This Thursday, June 6th at 9:00-10:00 AM pacific time, will be the next FPBench Community Meeting.

If you are searching for the Zoom link, look no further: https://washington.zoom.us/j/92831331326


We are glad to welcome Rachel Player from Royal Hollloway University of London to present On the precision loss in approximate homomorphic encryption.

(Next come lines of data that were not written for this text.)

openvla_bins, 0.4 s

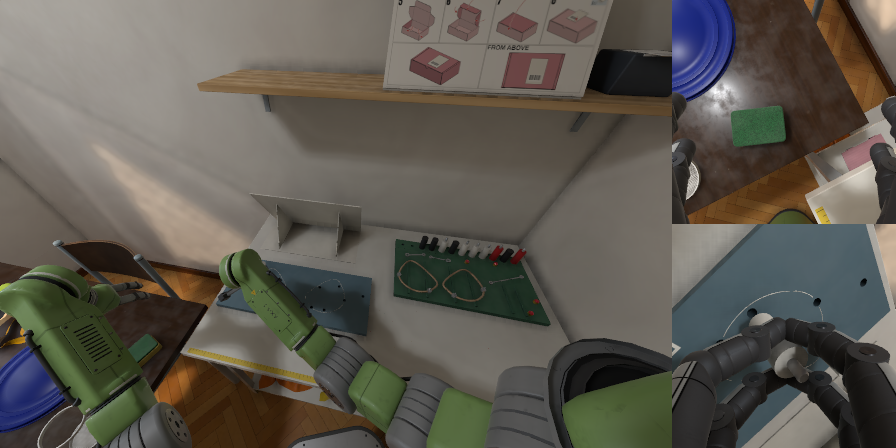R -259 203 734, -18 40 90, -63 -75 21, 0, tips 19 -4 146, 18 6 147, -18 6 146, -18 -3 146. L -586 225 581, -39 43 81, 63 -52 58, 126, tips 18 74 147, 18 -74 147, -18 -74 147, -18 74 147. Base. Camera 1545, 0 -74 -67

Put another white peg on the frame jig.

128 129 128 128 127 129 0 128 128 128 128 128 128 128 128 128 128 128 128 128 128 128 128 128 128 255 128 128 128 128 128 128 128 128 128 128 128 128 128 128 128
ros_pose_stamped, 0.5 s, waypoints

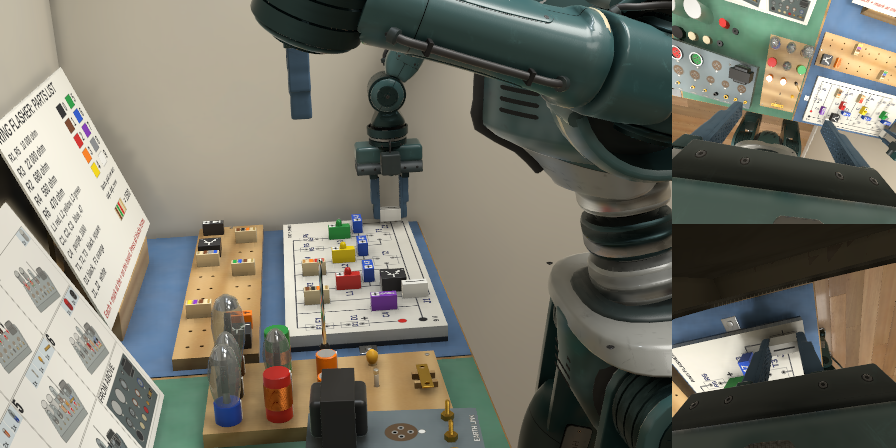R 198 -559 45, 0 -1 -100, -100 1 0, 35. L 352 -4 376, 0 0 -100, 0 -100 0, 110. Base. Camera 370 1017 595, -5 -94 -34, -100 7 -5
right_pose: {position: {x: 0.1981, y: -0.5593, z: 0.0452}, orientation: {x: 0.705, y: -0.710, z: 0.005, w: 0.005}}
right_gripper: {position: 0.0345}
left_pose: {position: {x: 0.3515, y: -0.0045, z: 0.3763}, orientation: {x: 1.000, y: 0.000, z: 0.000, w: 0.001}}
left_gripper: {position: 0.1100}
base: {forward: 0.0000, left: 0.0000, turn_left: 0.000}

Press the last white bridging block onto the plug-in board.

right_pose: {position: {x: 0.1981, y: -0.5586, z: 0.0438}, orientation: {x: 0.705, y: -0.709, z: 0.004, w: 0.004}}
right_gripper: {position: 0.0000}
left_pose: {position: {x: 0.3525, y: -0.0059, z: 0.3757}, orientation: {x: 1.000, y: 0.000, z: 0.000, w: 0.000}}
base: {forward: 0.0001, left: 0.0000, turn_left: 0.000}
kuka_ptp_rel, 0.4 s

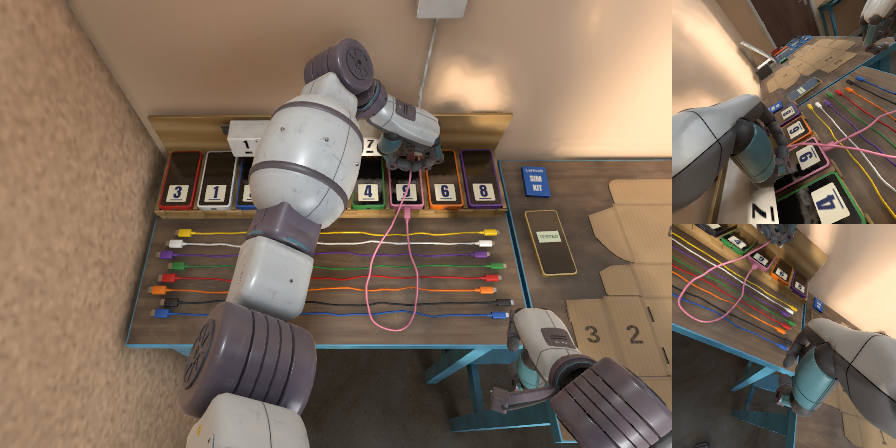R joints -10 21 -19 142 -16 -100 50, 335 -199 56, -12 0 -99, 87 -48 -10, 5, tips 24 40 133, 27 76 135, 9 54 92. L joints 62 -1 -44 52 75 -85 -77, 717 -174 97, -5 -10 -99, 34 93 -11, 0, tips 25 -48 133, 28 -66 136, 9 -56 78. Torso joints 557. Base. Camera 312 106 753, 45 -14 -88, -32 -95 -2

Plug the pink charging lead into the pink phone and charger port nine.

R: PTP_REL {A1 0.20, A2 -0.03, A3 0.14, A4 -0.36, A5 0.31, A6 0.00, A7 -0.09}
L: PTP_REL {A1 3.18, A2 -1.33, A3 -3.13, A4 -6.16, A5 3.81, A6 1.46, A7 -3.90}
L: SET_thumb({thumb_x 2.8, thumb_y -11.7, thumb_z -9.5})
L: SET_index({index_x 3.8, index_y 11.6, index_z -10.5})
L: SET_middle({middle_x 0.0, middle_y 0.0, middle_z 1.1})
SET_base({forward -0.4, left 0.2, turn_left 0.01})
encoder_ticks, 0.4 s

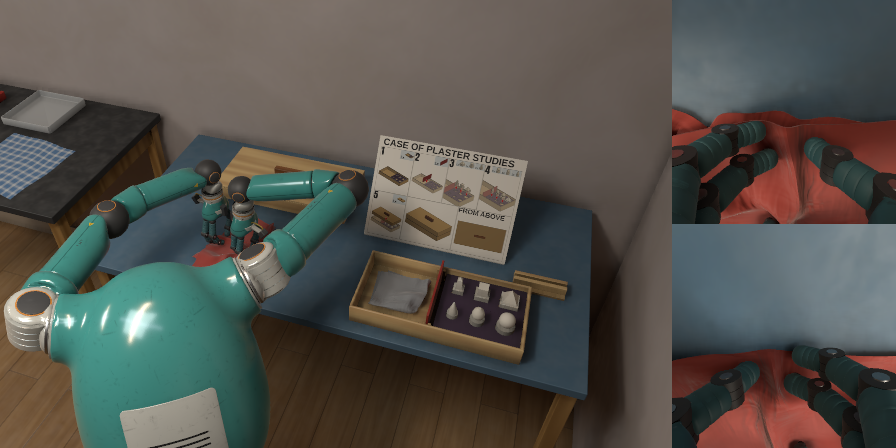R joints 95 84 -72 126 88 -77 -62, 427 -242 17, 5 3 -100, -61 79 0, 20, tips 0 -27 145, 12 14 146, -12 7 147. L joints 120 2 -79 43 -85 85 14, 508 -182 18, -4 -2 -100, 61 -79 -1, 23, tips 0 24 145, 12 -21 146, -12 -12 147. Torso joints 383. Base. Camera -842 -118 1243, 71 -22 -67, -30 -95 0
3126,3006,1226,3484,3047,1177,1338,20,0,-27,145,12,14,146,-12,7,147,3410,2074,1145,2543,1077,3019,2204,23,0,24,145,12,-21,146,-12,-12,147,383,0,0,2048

Since its introduction at Asiacrypt 2017, the CKKS approximate homomorphic encryption scheme has become one of the most widely used and implemented homomorphic encryption schemes. Due to the approximate nature of the scheme, application developers using CKKS must ensure that the evaluation output is within a tolerable error of the corresponding plaintext computation. Choosing appropriate parameters requires a good understanding of how the noise will grow through the computation. A strong understanding of the noise growth is also necessary to limit the performance impact of mitigations to the attacks on CKKS presented by Li and Micciancio (Eurocrypt 2021). In this work we present a comprehensive noise analysis of CKKS, that considers noise coming both from the encoding and homomorphic operations. Our main contribution is the first average-case analysis for CKKS noise, and we also introduce refinements to prior worst-case noise analyses. We develop noise heuristics both for the original CKKS scheme and the RNS variant presented at SAC 2018. We then evaluate these heuristics by comparing the predicted noise growth with experiments in the HEAAN and FullRNS-HEAAN libraries, and by comparing with a worst-case noise analysis as done in prior work. Our findings show mixed results: while our new analyses lead to heuristic estimates that more closely model the observed noise growth than prior approaches, the new heuristics sometimes slightly underestimate the observed noise growth. This evidences the need for implementation-specific noise analyses for CKKS, which recent work has shown to be effective for implementations of similar schemes. This is joint work with Anamaria Costache, Benjamin R. Curtis, Erin Hales, Sean Murphy, and Tabitha Ogilvie.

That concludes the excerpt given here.